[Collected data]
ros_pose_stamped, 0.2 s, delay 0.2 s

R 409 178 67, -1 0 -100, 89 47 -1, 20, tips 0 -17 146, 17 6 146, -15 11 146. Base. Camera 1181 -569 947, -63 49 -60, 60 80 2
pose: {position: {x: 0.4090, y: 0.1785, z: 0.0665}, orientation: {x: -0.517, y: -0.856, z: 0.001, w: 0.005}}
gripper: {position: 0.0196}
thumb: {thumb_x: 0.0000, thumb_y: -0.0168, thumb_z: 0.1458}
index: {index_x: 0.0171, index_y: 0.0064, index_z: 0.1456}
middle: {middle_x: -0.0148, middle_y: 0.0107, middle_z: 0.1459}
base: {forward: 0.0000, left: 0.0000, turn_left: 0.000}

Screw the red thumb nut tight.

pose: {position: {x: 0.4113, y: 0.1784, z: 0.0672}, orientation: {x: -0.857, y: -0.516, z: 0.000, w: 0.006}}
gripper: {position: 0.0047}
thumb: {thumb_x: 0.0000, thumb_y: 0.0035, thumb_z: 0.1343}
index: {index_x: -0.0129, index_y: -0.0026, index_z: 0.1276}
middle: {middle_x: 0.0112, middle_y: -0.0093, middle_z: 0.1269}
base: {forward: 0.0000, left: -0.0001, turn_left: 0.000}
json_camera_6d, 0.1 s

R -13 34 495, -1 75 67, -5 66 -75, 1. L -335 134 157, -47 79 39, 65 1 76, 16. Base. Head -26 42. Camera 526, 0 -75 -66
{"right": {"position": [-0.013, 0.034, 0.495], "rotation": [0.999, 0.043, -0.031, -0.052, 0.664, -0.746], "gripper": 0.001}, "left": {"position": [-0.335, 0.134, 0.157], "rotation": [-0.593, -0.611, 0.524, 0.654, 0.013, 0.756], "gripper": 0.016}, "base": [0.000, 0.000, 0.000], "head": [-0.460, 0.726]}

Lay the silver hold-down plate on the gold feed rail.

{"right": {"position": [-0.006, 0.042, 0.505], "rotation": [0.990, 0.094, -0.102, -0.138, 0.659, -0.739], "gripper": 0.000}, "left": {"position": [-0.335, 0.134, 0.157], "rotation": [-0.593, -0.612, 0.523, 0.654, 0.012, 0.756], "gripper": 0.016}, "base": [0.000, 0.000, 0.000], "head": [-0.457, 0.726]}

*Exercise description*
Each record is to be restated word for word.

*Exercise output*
ros_pose_stamped, 0.2 s, delay 0.2 s

R 409 178 67, -1 0 -100, 89 47 -1, 20, tips 0 -17 146, 17 6 146, -15 11 146. Base. Camera 1181 -569 947, -63 49 -60, 60 80 2
pose: {position: {x: 0.4090, y: 0.1785, z: 0.0665}, orientation: {x: -0.517, y: -0.856, z: 0.001, w: 0.005}}
gripper: {position: 0.0196}
thumb: {thumb_x: 0.0000, thumb_y: -0.0168, thumb_z: 0.1458}
index: {index_x: 0.0171, index_y: 0.0064, index_z: 0.1456}
middle: {middle_x: -0.0148, middle_y: 0.0107, middle_z: 0.1459}
base: {forward: 0.0000, left: 0.0000, turn_left: 0.000}

Screw the red thumb nut tight.

pose: {position: {x: 0.4113, y: 0.1784, z: 0.0672}, orientation: {x: -0.857, y: -0.516, z: 0.000, w: 0.006}}
gripper: {position: 0.0047}
thumb: {thumb_x: 0.0000, thumb_y: 0.0035, thumb_z: 0.1343}
index: {index_x: -0.0129, index_y: -0.0026, index_z: 0.1276}
middle: {middle_x: 0.0112, middle_y: -0.0093, middle_z: 0.1269}
base: {forward: 0.0000, left: -0.0001, turn_left: 0.000}
json_camera_6d, 0.1 s

R -13 34 495, -1 75 67, -5 66 -75, 1. L -335 134 157, -47 79 39, 65 1 76, 16. Base. Head -26 42. Camera 526, 0 -75 -66
{"right": {"position": [-0.013, 0.034, 0.495], "rotation": [0.999, 0.043, -0.031, -0.052, 0.664, -0.746], "gripper": 0.001}, "left": {"position": [-0.335, 0.134, 0.157], "rotation": [-0.593, -0.611, 0.524, 0.654, 0.013, 0.756], "gripper": 0.016}, "base": [0.000, 0.000, 0.000], "head": [-0.460, 0.726]}

Lay the silver hold-down plate on the gold feed rail.

{"right": {"position": [-0.006, 0.042, 0.505], "rotation": [0.990, 0.094, -0.102, -0.138, 0.659, -0.739], "gripper": 0.000}, "left": {"position": [-0.335, 0.134, 0.157], "rotation": [-0.593, -0.612, 0.523, 0.654, 0.012, 0.756], "gripper": 0.016}, "base": [0.000, 0.000, 0.000], "head": [-0.457, 0.726]}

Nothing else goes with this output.